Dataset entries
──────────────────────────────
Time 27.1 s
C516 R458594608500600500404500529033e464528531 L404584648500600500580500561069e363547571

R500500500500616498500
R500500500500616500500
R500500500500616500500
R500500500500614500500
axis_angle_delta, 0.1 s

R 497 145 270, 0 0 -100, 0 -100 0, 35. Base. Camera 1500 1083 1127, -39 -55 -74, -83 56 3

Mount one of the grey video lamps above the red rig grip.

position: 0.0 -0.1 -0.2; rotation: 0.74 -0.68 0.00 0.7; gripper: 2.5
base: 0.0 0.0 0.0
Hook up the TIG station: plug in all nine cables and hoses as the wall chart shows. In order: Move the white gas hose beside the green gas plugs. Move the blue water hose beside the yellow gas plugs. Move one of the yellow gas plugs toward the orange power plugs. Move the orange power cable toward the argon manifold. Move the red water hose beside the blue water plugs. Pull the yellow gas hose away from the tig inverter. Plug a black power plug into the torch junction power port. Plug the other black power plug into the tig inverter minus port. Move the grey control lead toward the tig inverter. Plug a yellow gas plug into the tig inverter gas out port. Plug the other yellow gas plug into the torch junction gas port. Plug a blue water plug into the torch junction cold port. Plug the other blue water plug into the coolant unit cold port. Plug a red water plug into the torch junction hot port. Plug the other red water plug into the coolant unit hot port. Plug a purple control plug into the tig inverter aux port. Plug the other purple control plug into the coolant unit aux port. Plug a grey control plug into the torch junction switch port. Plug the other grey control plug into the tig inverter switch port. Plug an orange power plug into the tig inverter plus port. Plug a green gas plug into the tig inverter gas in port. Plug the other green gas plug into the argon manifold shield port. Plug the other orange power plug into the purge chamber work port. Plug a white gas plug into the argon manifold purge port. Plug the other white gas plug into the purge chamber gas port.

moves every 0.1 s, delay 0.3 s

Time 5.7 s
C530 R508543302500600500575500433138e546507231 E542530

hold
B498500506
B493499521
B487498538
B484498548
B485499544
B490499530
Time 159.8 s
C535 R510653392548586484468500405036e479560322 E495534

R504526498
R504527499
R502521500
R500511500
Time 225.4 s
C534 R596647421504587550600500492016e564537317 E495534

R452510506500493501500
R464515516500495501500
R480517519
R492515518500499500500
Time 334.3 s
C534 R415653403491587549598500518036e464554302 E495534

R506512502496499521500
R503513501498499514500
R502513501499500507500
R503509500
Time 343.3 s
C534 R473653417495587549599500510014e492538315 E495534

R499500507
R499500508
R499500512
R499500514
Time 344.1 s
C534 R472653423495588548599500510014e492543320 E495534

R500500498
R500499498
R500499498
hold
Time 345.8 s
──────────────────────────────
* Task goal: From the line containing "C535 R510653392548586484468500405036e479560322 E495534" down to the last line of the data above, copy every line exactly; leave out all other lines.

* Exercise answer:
C535 R510653392548586484468500405036e479560322 E495534

R504526498
R504527499
R502521500
R500511500
Time 225.4 s
C534 R596647421504587550600500492016e564537317 E495534

R452510506500493501500
R464515516500495501500
R480517519
R492515518500499500500
Time 334.3 s
C534 R415653403491587549598500518036e464554302 E495534

R506512502496499521500
R503513501498499514500
R502513501499500507500
R503509500
Time 343.3 s
C534 R473653417495587549599500510014e492538315 E495534

R499500507
R499500508
R499500512
R499500514
Time 344.1 s
C534 R472653423495588548599500510014e492543320 E495534

R500500498
R500499498
R500499498
hold
Time 345.8 s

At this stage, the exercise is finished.